__constant__ and __device__ memory access

Hi all,

I’m studying CUDA for my thesis and I have a little problem with the way to access constant and device memory from the host.

Basically, my problem is to well understand what is the difference between these two functions:

    [*]

    cudaError_t cudaMemcpyFromSymbol(void ∗ dst, const char ∗ symbol, size_t count, size_t offset = 0, enum cudaMemcpyKind kind = cudaMemcpyDeviceToHost)
    

    [*]

    cudaError_t cudaGetSymbolAddress(void ∗∗ devPtr, const char ∗ symbol)
    

Suppose we have some variable in constant or global memory, declared with constant and/or device qualficators. Reading the programming guide, we can find that these variable are

If I’m not wrong I’ve understand that, since these variable are on device, host can’t use them directly, but it has to transfer data from device memory to host memory.

First function does exactly what I expect: copies count byte from symbol to dst. If symbol is a device or constant variable and dst is a pointer to host memory space, in dst I have a copy of symbol and I can read and manage the data.

Second function seems to do the same thing, masking the process of copy of the data. I have only to specify the symbol and the pointer in host memory space, and all work like previous functions.

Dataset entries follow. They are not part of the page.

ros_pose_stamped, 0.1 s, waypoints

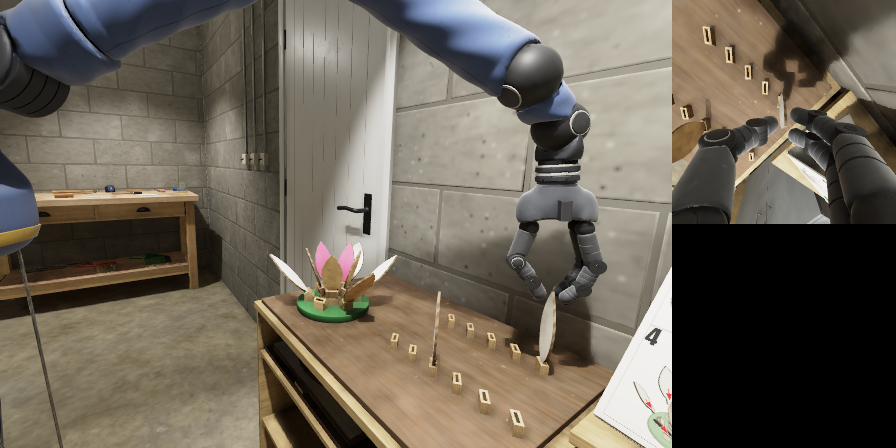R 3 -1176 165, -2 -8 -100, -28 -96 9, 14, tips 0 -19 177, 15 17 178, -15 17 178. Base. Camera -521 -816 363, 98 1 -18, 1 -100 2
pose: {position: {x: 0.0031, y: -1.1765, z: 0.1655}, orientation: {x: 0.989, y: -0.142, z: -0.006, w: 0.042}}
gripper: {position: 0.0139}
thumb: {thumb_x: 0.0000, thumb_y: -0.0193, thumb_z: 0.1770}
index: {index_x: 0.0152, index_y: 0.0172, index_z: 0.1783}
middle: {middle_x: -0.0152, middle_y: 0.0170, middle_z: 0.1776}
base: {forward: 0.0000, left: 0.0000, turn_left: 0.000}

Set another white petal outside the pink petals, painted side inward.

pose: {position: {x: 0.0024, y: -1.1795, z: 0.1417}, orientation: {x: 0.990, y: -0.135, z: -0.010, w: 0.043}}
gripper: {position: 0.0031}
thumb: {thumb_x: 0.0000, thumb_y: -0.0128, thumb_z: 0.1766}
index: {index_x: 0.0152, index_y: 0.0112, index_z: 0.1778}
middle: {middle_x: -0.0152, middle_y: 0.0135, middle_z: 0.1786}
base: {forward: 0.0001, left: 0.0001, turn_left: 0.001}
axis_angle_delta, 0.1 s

So, why we have two distinct functions that do the same thing? When I have to use the first, and when the second?

Thanks a lot!

cudaGetSymbolAddress() just gives you the address of the variable, it does not copy any data. cudaMemcpyFromSymbol() corresponds to cudaGetSymbolAddress() followed by cudaMemcpy() from the address returned.

Ok, so the address returned is in device address space right? And what can I do with this? I can’t read content of the variable through this address right?

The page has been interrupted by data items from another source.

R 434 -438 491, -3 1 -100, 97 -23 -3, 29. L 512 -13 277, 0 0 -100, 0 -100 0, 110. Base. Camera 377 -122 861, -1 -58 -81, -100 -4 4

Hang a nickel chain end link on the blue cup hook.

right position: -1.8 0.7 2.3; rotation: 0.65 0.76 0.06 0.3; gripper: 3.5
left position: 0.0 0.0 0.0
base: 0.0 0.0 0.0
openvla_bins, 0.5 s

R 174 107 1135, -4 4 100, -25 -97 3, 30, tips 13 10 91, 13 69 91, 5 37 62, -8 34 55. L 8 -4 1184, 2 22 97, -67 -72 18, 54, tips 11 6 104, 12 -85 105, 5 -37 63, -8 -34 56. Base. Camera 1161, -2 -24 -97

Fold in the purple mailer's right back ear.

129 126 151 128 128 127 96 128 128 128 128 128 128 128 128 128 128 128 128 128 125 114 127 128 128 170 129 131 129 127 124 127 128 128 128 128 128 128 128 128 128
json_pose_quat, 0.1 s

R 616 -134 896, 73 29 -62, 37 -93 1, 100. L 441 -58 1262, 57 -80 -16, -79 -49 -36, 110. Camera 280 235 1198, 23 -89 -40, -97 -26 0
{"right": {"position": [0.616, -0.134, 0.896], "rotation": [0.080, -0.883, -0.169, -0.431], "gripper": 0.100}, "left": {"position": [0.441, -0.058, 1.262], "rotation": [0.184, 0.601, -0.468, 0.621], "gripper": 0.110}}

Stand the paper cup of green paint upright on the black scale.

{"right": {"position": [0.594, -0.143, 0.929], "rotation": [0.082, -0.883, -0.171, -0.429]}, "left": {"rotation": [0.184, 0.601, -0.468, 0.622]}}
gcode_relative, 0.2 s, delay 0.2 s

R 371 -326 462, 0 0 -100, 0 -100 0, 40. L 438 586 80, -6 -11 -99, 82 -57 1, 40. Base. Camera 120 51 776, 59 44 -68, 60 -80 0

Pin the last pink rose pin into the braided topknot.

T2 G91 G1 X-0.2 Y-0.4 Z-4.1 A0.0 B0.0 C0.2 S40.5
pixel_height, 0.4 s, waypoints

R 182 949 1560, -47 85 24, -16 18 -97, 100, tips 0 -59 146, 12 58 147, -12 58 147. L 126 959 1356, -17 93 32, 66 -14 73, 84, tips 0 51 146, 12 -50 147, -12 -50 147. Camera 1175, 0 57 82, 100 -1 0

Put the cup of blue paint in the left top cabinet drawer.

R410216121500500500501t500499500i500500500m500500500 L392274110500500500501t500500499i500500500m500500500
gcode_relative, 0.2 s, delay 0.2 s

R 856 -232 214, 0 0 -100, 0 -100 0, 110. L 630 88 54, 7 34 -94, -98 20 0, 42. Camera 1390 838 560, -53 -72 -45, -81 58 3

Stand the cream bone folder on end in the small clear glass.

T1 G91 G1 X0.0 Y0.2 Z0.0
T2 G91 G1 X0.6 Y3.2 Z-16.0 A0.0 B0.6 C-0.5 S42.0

Can someone give me an example of usage of cudaGetSymbolAddress?

Thanks.

You cannot dereference a device pointer on the host. But you can use cudaMemcpy to copy memory to/from the pointer.

__device__ float g_d_data;

.........

float *d_data;

cudaGetSymbolAddress(&d_data, "g_d_data");

cudaMemcpy(d_data, h_data, cudaMemcpyDefault);

Generally, for device data it is prefereable to use cudaMalloc to dynamically allocate the pointer. That way you can control when memory is allocated and freed and your code is more reusable because isn’t tied to specific global variables. There’s no way to dynamically allocate constant memory, though. However, one can argue that with the L1/L2 cache hierarchy, constant memory is rarely needed anymore.

Ok thanks. But I can’t figure out a scenario where is a good thing the use of cudaGetSymbolAddress…